OCR with Tesseract and OpenCV
Motivation
Although we live in a largely digitalised world, there are still cases where we are forced to use paper-based communication. This is not only tedious for ourselves, but also forces the people behind it to use complicated and error-prone optical character recognition to process the information in a digital way.
The easiest way to get the OCR job done is to rely on one of the various cloud providers like AWS, Azure or Google Cloud Platform. Each of them provide ready-to-use api's for performing optical character recognition, but of course this involves sending documents into the cloud, which may be not wanted.
Tesseract, in contrast, is an open source solution for optical character recognition which was originally developed by HP in the 1980s. Since 2006 it is maintained and developed by Google.

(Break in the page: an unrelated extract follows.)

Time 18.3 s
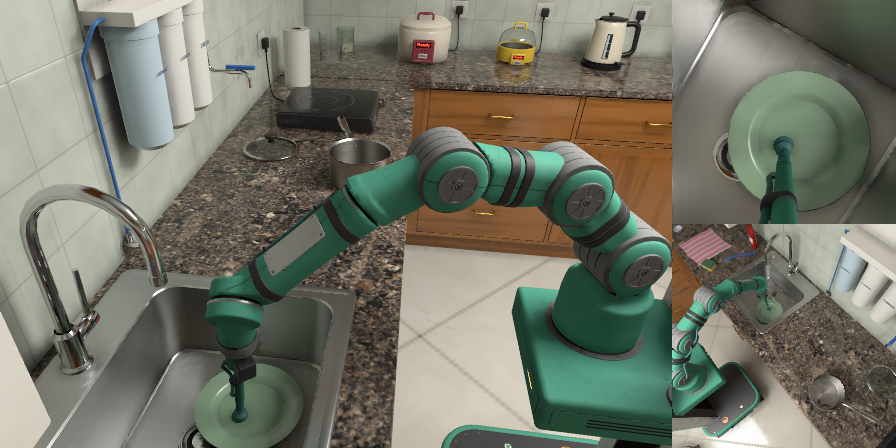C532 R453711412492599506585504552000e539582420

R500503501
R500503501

Nowadays Tesseract is the most popular OCR engine in the open source world, although it is far from being perfect out-of-the-box as it requires a clean and already preprocessed image. But real-world documents will probably never be perfectly aligned nor cleaned, which makes it impossible to retrieve the documents content with Tesseract. To circumvent that I opted to use OpenCV as a preprocessing step to optimize the image for Tesseract.

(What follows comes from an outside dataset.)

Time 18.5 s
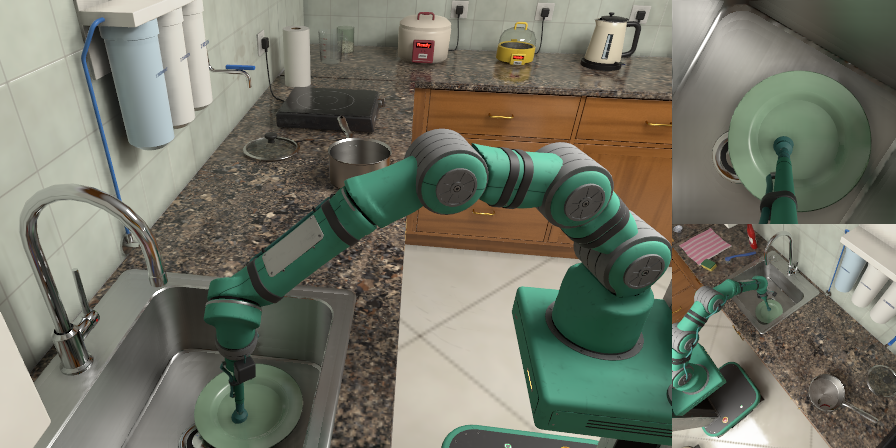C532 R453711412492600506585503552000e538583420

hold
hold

Image preprocessing with OpenCV
OpenCV is a free library for computer vision and machine learning which provides various algorithms to work with images. Some interesting use cases for OpenCV in the context of OCR include the detection of a document within an image or dewrapping scanned book pages. To showcase the power of Tesseract in combination with OpenCV, imagine you want to extract the text of the following image.

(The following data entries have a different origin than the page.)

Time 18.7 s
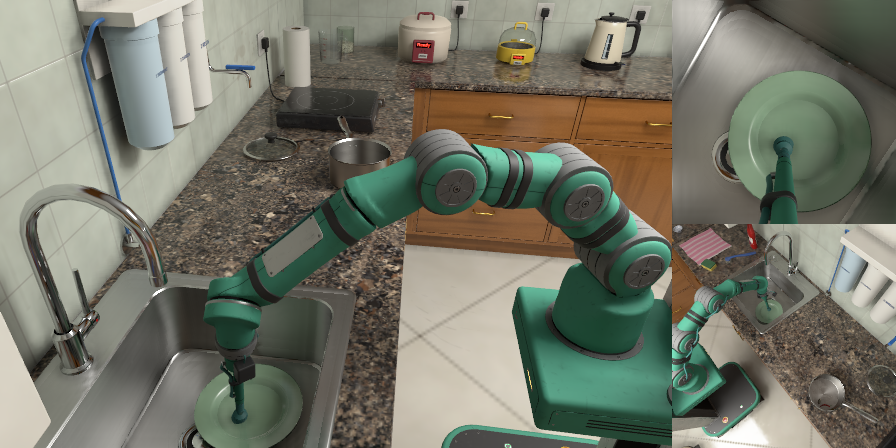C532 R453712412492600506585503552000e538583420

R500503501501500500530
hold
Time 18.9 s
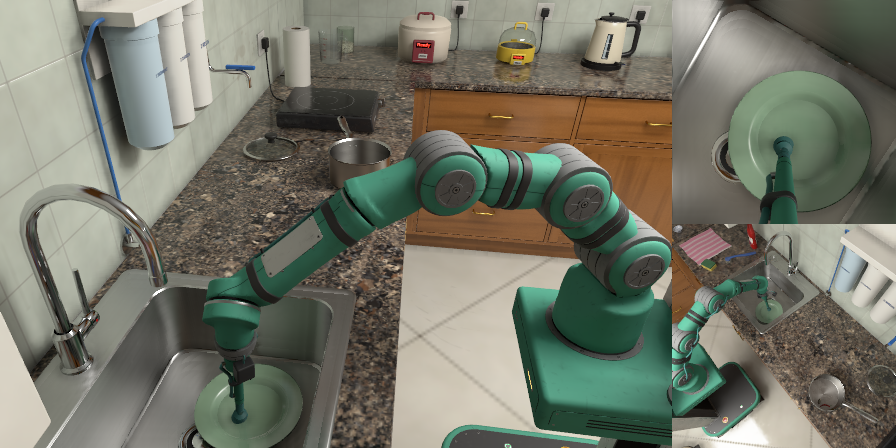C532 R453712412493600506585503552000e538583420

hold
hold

Applying Tesseract directly on the above image does not return the expected result as you can see below.
»Sei gi, Selbst die Verände, u, ‚die Au dir WÜRSchs; für Oiesa Weit «. Gandhj;
However to still extract the text from the image we can leverage the power of OpenCV, to detect the rotation angle of the text in the image and to correct the angle so that the text is vertically aligned. The preprocessed image and the final output of Tesseract are shown below.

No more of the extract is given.